Nur mal kurz was Interessantes aus dem Studium, hat man ja nicht so oft. Das Linder-Axiom dreht sich um die Zeitnutzung des modernen Menschen. Hier nun eine Skizze dieses Axioms, soweit ich es verstanden habe und weiter unten persönlicheres und unsoziologischeres.
Zunächst einmal kann man Wohlstand auf drei verschiedenen Ebenen sehen: materiell, sozial und temporär. Nun gibt es ein besonderes Verhältnis zwischen dem Güterwohlstand und dem Zeitwohlstand: Sie verhalten sich antiproportional zueinander. Je mehr Güter ich habe, desto weniger Zeit habe ich. Das liegt besonders an der steigenden Konsumzeit, die ich pro Gut brauche. Die Theorie besagt nun, dass wir immer weiter steigenden Güterwohlstand verzeichnen, aber ironischerweise keinerlei Zeit mehr für deren Konsumption haben.

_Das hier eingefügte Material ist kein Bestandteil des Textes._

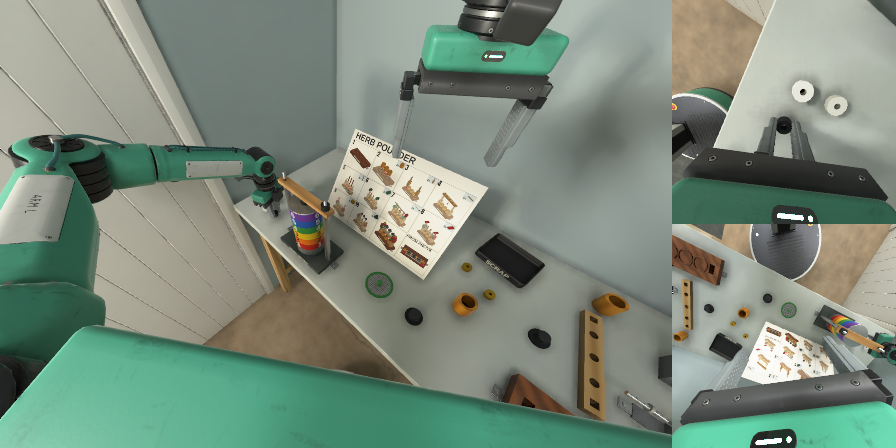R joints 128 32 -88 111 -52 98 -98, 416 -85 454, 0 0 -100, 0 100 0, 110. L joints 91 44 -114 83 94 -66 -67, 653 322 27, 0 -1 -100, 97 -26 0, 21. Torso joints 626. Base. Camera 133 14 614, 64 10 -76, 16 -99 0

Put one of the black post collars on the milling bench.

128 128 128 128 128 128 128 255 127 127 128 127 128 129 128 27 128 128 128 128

Aber die These geht noch weiter. Man kann sich die Tagesbeschäftigungen anschauen, beispielsweise eine Stunde: 20 Minuten Philosophieren, Meditieren oder Naturspaziergang, 20 Minuten Fernsehen, 20 Minuten Computerspielen. Diese Aufteilung verschiebt sich mittlerweile, so die Idee, stärker zu den güterintensiven Beschäftigungen, da diese qualitativ steigerbar sind. 20 Minuten Natur können nur schwer intensiver erlebt werden, 20 Minuten Fernsehen hingegen bergen immer die Möglichkeit einer qualitativen Steigerung, 20 Minuten Computer ebenso dank neuer Grafiken und endlosem Spieleangebot. Das passiert jedenfalls, wenn man an die inhärenten Möglichkeiten dieser Elemente glaubt, wenn man immer weiter zappt, weil es doch etwas gutes geben muss.

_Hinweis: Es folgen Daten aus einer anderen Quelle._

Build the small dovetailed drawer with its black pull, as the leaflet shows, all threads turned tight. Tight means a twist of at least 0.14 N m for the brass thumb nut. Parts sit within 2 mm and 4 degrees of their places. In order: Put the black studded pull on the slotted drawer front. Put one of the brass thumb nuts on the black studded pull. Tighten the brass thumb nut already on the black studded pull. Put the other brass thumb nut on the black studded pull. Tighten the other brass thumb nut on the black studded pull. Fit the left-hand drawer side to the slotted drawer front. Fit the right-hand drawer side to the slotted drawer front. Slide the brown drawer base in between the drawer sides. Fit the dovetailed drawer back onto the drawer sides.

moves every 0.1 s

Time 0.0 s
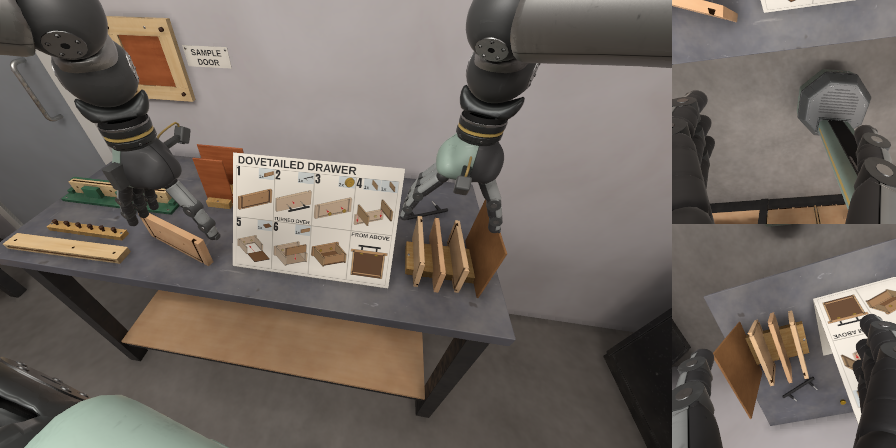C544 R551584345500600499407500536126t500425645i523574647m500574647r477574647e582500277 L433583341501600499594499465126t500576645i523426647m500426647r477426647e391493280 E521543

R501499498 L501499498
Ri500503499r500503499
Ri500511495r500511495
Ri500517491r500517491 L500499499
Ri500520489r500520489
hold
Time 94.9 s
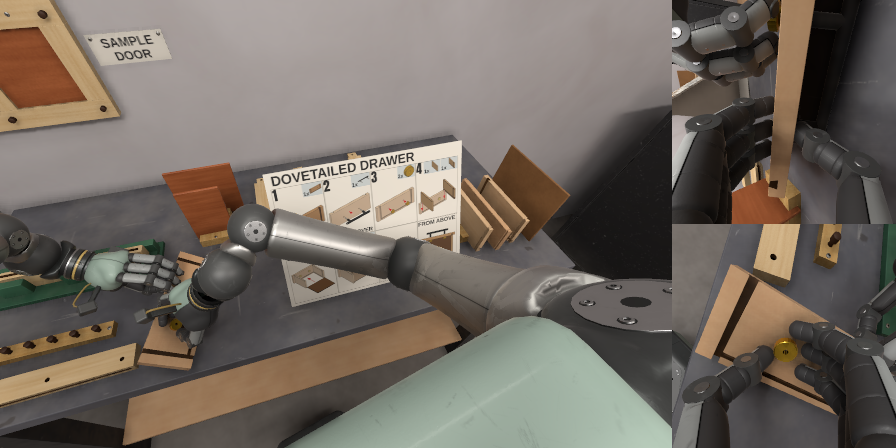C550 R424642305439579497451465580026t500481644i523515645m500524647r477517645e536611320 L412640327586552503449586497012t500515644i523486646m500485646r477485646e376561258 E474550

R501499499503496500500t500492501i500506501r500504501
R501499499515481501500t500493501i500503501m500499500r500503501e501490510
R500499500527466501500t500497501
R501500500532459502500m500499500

Inwieweit diese Ideen stimmen, habe ich auch schon mit Freunden diskutiert, sie waren eher skeptisch. Höchstwahrscheinlich aus Selbsterhaltungsgedanken. Ich jedenfalls habe das bei mir oft festgestellt, dass ich mir für die besinnlicheren Dinge kaum noch Zeit nehme, die Dinge, bei denen ich nicht drei Sachen gleichzeitig machen kann, sondern nur still sitze und zuhöre. Daher ist Kino auch antagonistisch: Wenn man drin ist, ist man für zwei Stunden wirklich auf eine Tätigkeit festgelegt. Musik beispielsweise läuft bei mir meist nur noch im Hintergrund, wirklich genießen kann ich sie nicht. Höchstens beim Aufstehen. Vielleicht liegen dort gerade die letzten Potentiale der besinnlichen Tätigkeiten: Am Abend und am Morgen. Der Schlaf ist wie eine kleine Kirche, die fast erdrückt wird von den umstehenden Bürogebäuden der Großstadt.